Tucked away in a University of Missouri research building, a family of pigs is kept upright and mostly happy by a handful of researchers. Two new litters recently joined the assembly of pudgy, snorting, pink piglets.

While they look like an ordinary collection of pigs one might find in hog barns all over the country, these animals are special. They’re genetically engineered, and they are part of a new crop of GE animals with technology that could be coming soon to the food on your dinner plate.
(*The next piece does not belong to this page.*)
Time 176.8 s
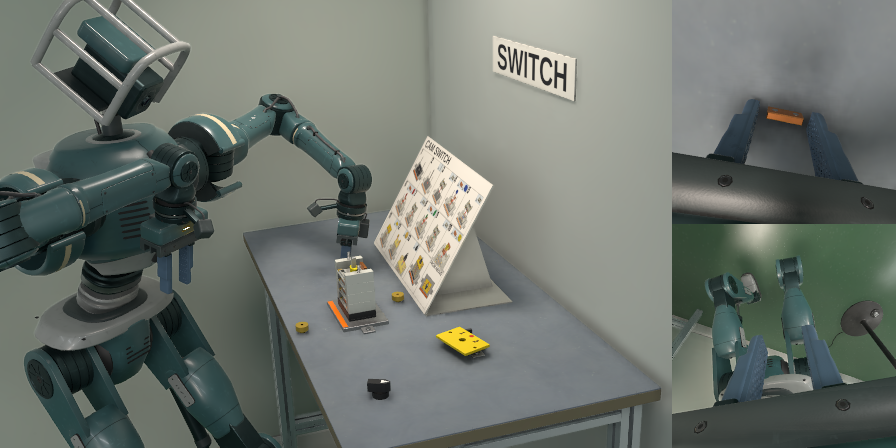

A team of researchers from the University of Missouri and Kansas State University developed the pigs, a new breed that is resistant to an incurable disease that plagues hogs barns. Porcine Reproductive and Respiratory Syndrome (PRSS) can spread rapidly through swine populations and often forces hog farmers to euthanize whole barns at a time.

The research team published their findings as a commentary in the journal Nature Biotechnology in December 2015. Research was partially funded by the company that ultimately bought the rights to the technology.

“[PRSS] is a devastating disease,” said Kristin Whitworth, a research scientist at the University of Missouri who worked on the project. “It causes persistent infection. It causes abortions in pigs so they lose their litter. It causes a lot of coughing and the pigs get very sick.”

Once the virus enters a pig, it spreads with the help of a protein. Whitworth and her team genetically edited the gene that makes this protein, effectively removing it.

“Once that molecule is no longer present, then the virus could not only not get inside the macrophages, but could not spread from pig to pig,” Whitworth said.

Continue reading this story at Harvest Public Media »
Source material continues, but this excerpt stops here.